奈緒さんはコツをつかむことがすごくうまい方でした。一度「こうやって取るんです」と説明をしたら、合間にずっと練習をされていて。最終的に撮影が終わる頃には袋いっぱいの景品を持ち帰ることができるくらいうまくなっていました。その腕前に思わず、「奈緒さんが攻略動画を出したら、みんな見ると思いますよ」と言ったら、とても喜んでいました。玉森さんは、奈緒さんのその様子を見ていたようで、コツを聞いて挑戦されていましたね。その姿はほこ美と海里のようでした。
クレーンゲームが苦手な人におすすめの攻略ヒント
――本作はほこ美がボクシングや恋に何度もひたむきに立ち向かう姿が描かれます。クレーンゲームも、練習を重ねて立ち向かうと上達するものでしょうか?
一度失敗したからといって、諦めるのではなく、狙い方がダメだったな、次にどこを狙ったら動くかなと考えることが大事です。どの景品を取るにしても、まずは動かすことをイメージして、そのイメージ通りに動くのであればそれを続けてもらって、イメージ通りにならなかった時は、狙いを変えてもらいたいです。取れるイメージまで考えられるといいですね。
――ずばり景品を獲得するコツは何でしょうか?
あまり大きな声では言えないですが、どの景品にも重心があるのでその重心を意識することです。景品の中心を持ち上げて取ろうと考える方が多いと思いますが、真ん中を意識しすぎると重さやバランスの関係でスルスルと落ちてしまうんです。なので、景品の重心を考えて、アームでつかむより引っかけて落とすほうがいいかもしれません。
――クレーンゲームが苦手な人はどうしたらよいでしょうか?
うまい人のプレーを見るとヒントになると思います。ただ、押すボタンのタイミングが人それぞれ違うので、見ただけでは上達しないので、まずはその動きを知識として入れつつ。実践で試行錯誤しながら実践すると、取れた時にうれしさを感じて、きっとやめられなくなると思います(笑)。
チームワークの良さに「いいドラマになる」と実感
――クレーンゲームにも集中力や諦めない気持ちが大事とのことですが、古川さんご自身にそういった経験はありますか?
僕の原動力となっているのは、高校時代の出来事から。
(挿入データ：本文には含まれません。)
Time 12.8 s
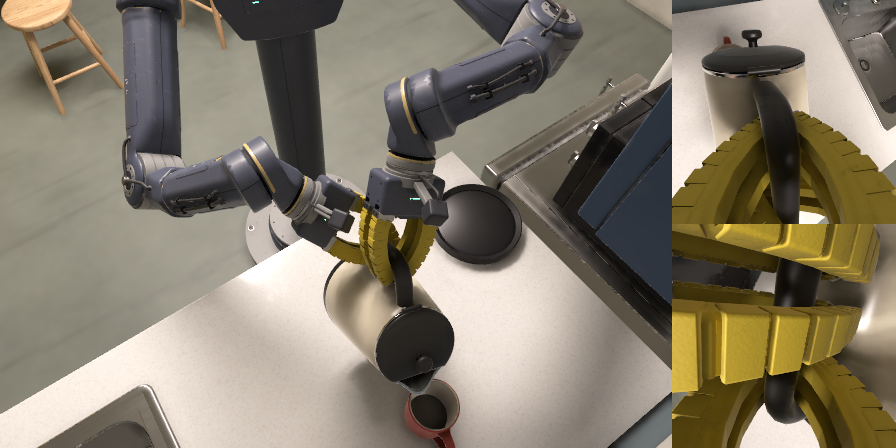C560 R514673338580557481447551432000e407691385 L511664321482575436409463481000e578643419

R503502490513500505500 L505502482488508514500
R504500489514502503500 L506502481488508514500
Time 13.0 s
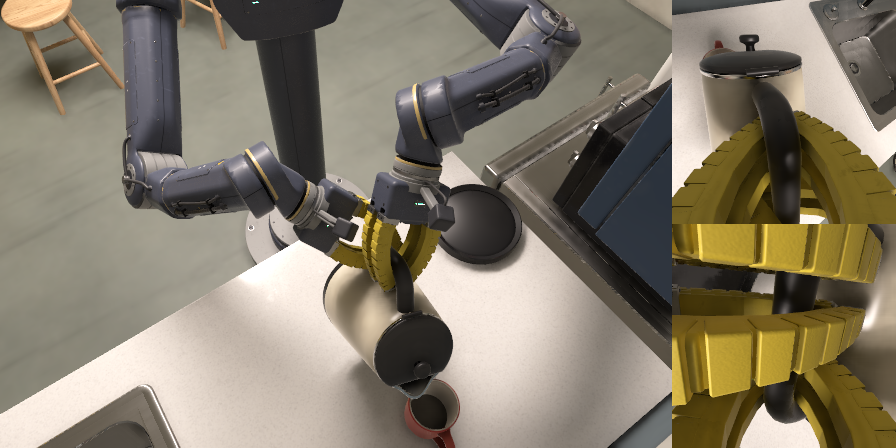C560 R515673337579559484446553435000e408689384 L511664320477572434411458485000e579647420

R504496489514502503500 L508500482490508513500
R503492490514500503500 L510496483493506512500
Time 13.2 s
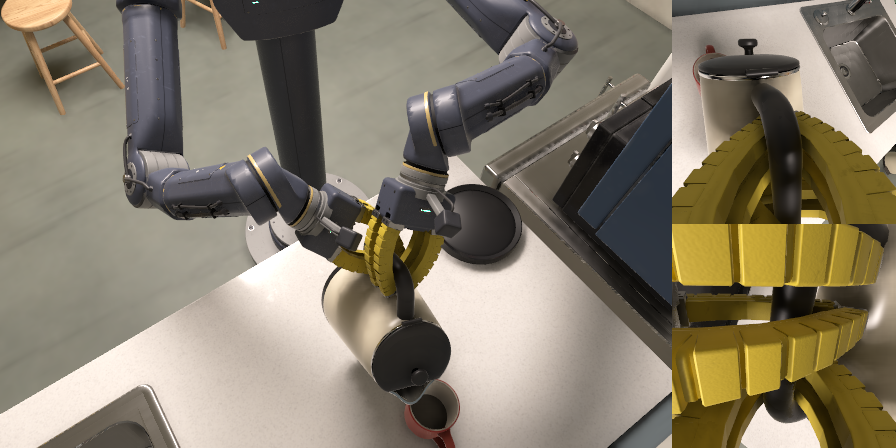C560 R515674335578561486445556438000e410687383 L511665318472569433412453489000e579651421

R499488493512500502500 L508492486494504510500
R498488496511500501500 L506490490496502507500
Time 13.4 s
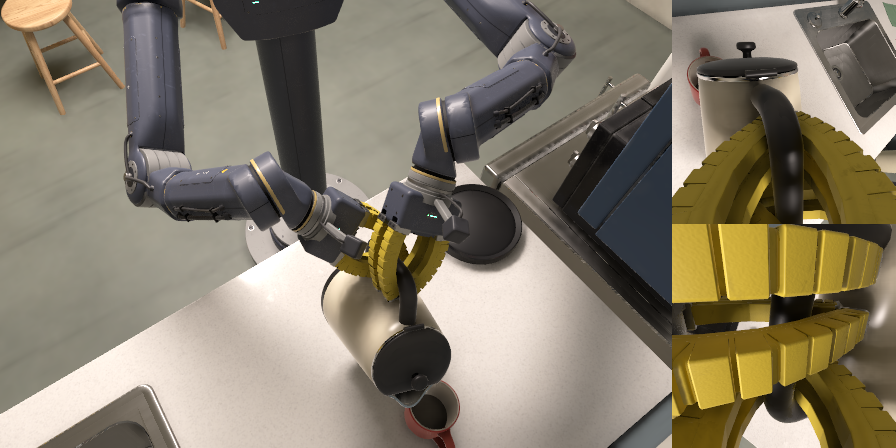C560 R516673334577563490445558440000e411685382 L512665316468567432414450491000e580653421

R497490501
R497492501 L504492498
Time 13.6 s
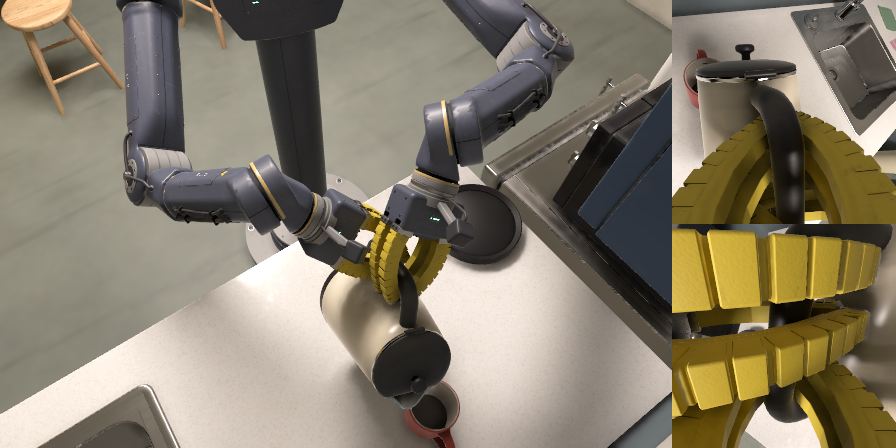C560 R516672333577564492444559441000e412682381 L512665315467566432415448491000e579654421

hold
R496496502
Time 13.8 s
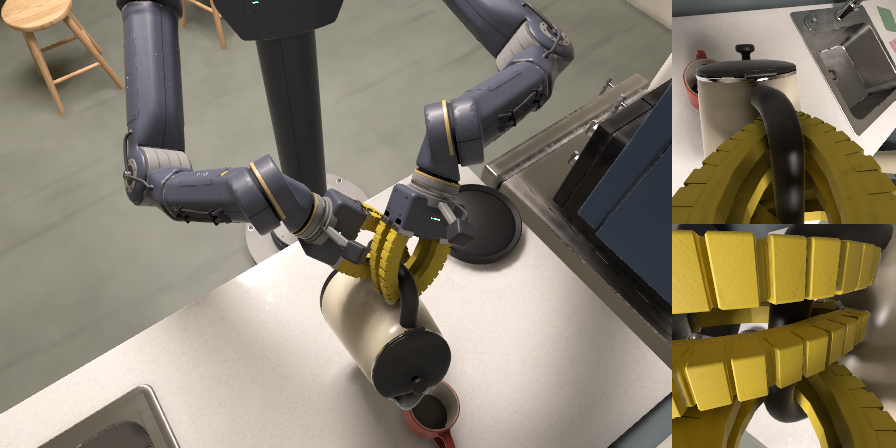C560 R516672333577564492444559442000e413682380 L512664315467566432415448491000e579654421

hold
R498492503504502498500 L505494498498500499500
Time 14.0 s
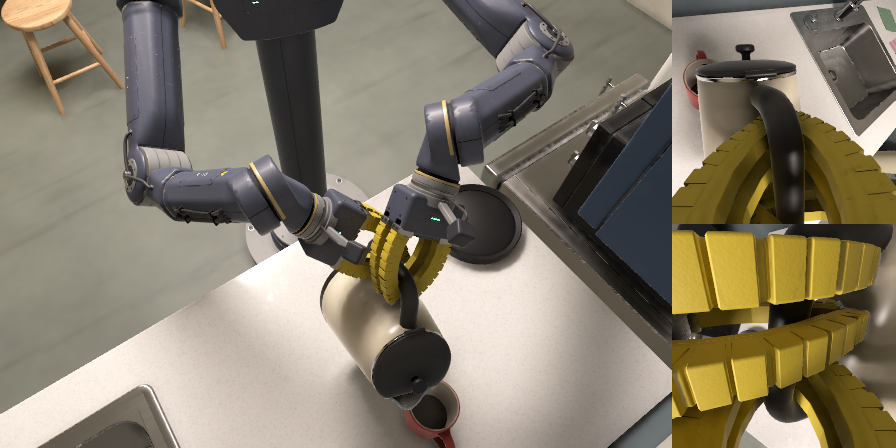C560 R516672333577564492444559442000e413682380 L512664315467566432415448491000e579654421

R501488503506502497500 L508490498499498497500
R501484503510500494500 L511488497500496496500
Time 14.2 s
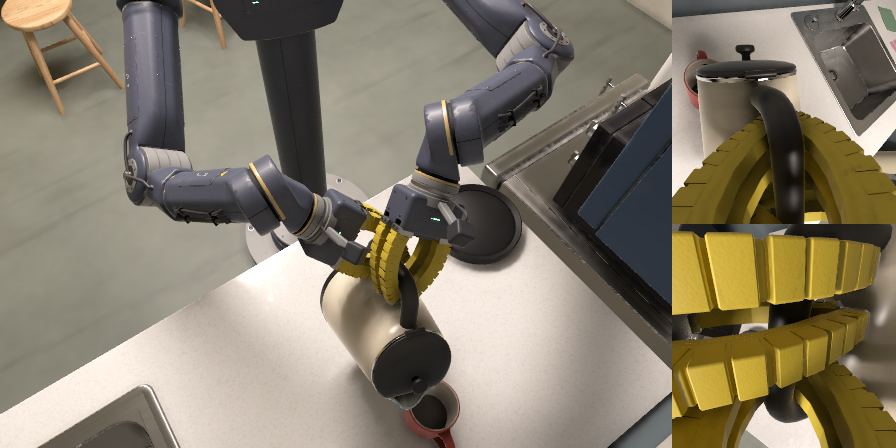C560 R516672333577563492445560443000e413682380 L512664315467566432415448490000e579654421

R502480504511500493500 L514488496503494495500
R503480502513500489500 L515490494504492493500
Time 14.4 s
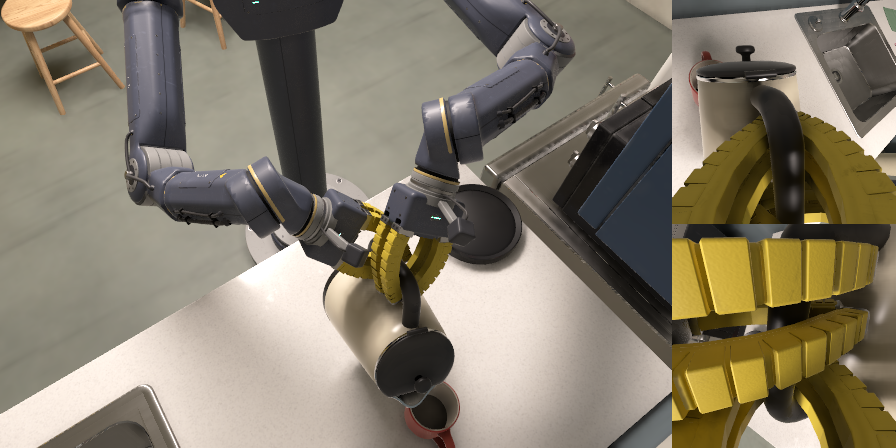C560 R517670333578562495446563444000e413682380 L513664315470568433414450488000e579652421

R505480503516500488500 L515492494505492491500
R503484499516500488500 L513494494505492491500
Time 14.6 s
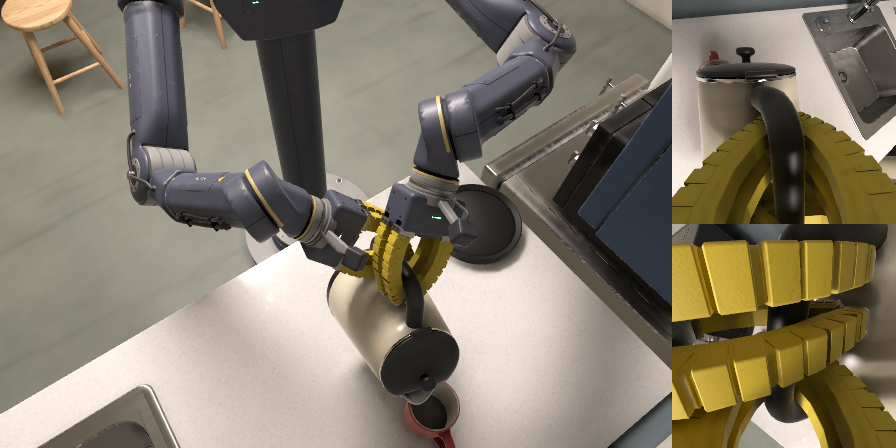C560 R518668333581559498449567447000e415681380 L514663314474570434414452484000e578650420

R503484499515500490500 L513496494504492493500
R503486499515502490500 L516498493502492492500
僕の出身高校は全国高等学校駅伝競走大会で最多優勝している強豪高校なのですが、体育の授業や学校行事で走ることが多くて。例えば体育の授業前に4キロを走った後、準備運動してサッカーをするほか、学年対抗駅伝大会もありました。その中で同学年で行う駅伝大会の時は同級生に負けたくないという気持ちになるんです。個人で頑張るとともに、タスキを渡す仲間を励ましたり、一緒に練習したりするチームワークがすごく大事で楽しかったんです。みんなと一緒に一つのことを楽しむ、頑張ることの大切さは、今回のドラマの撮影に立ち会わせていただいた時にも感じました。誰かが大変な状況になっていたら、声をかけて励ます。そんな皆さんの姿を見て、すごくチームワークがいいなと思いましたし、個人的にいいドラマになるなと実感しました。
「セリフ通りに物理的に考えて景品を動かすことは簡単ではありません」と話す古川氏。自分のなかで、狙った景品を取るイメージをすることを始めとするコツを語りながらも、「諦めないで挑戦してほしい」という言葉も口にしていた。仕事も遊びも、どんな物事だって、諦めずにがんばって食らいついていけば、道は開けるということなのだろう。